TGOT

Clinical data
- Other names: TG-OT; TgOT; [Thr^{4},Gly^{7}]-oxytocin; [Thr^{4},Gly^{7}]-OT
- Drug class: Oxytocin receptor agonist
- ATC code: None;

Identifiers
- IUPAC name (2S)-N-[(2R)-1-[[2-[[(2S)-1-[(2-amino-2-oxoethyl)amino]-4-methyl-1-oxopentan-2-yl]amino]-2-oxoethyl]amino]-1-oxo-3-sulfanylpropan-2-yl]-2-[[(2S,3R)-2-[[(2S,3S)-2-[[(2S)-2-[[(2R)-2-amino-3-sulfanylidenepropanoyl]amino]-3-(4-hydroxyphenyl)propanoyl]amino]-3-methylpentanoyl]amino]-3-hydroxybutanoyl]amino]butanediamide;
- CAS Number: 60786-59-6;
- PubChem CID: 3080871;
- IUPHAR/BPS: 2179;
- ChemSpider: 2338591;

Chemical and physical data
- Formula: C_{39}H_{61}N_{11}O_{12}S_{2}
- Molar mass: 940.10 g·mol^{−1}
- 3D model (JSmol): Interactive image;
- SMILES CC[C@H](C)[C@@H](C(=O)N[C@@H]([C@@H](C)O)C(=O)N[C@@H](CC(=O)N)C(=O)N[C@@H](CS)C(=O)NCC(=O)N[C@@H](CC(C)C)C(=O)NCC(=O)N)NC(=O)[C@H](CC1=CC=C(C=C1)O)NC(=O)[C@H](C=S)N;
- InChI InChI=1S/C39H61N11O12S2/c1-6-19(4)31(49-37(60)25(46-33(56)23(40)16-63)12-21-7-9-22(52)10-8-21)38(61)50-32(20(5)51)39(62)47-26(13-28(41)53)36(59)48-27(17-64)35(58)44-15-30(55)45-24(11-18(2)3)34(57)43-14-29(42)54/h7-10,16,18-20,23-27,31-32,51-52,64H,6,11-15,17,40H2,1-5H3,(H2,41,53)(H2,42,54)(H,43,57)(H,44,58)(H,45,55)(H,46,56)(H,47,62)(H,48,59)(H,49,60)(H,50,61)/t19-,20+,23-,24-,25-,26-,27-,31-,32-/m0/s1; Key:SJRRTEZQOSELMP-IKNHWLCZSA-N;

= TGOT =

TGOT, also known as [Thr^{4},Gly^{7}]-oxytocin, is a synthetic peptide oxytocin receptor agonist which is widely used in scientific research.

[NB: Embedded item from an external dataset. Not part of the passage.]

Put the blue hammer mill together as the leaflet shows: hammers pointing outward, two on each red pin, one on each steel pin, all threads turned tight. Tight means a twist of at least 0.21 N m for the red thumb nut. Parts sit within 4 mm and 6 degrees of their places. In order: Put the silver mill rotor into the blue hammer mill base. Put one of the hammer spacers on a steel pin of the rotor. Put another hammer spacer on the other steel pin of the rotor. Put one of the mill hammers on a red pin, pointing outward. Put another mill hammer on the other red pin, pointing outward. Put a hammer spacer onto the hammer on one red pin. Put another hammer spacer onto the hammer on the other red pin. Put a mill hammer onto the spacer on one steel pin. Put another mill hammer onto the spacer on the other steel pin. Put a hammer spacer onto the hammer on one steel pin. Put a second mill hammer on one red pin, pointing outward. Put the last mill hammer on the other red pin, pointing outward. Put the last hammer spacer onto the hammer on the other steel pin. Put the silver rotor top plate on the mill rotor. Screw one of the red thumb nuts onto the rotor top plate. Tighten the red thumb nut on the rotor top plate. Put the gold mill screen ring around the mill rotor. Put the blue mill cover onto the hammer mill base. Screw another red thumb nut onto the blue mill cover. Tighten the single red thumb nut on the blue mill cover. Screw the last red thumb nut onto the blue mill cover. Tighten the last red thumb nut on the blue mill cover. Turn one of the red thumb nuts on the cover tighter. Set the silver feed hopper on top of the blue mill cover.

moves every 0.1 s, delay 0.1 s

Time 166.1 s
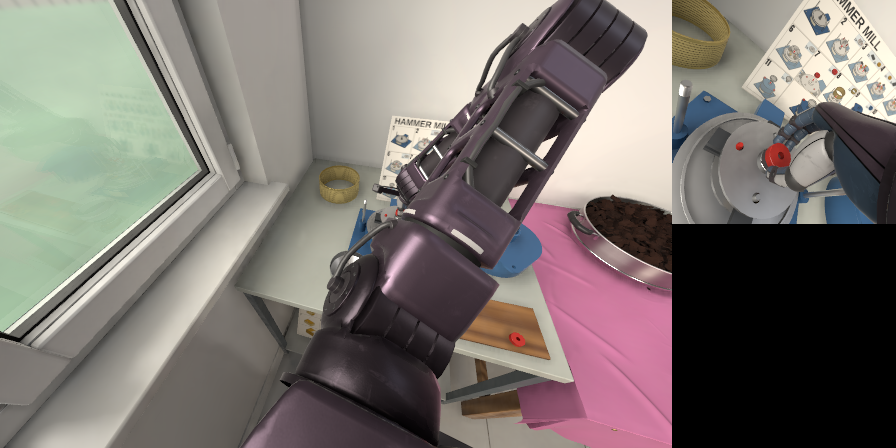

It is a potent and selective agonist of the oxytocin receptor. The drug has very high affinity and selectivity for the oxytocin receptor in rodents but the same is not true in humans, and hence it shows no advantage over oxytocin in humans.

TGOT has been found to partially reverse the adverse behavioral changes caused by social isolation in rodents, for instance social avoidance and aggression. It shows partially dissociable effects from those of oxytocin in rodents, which may be related to comparative selectivity against vasopressin receptors.

TGOT was first described in the scientific literature by 1977. TGOT, or [Thr^{4},Gly^{7}]-oxytocin, should not be confused with triglycyl-oxytocin, which is also known by the acronym TGOT but is a different peptide oxytocin analogue that is far less-known in comparison.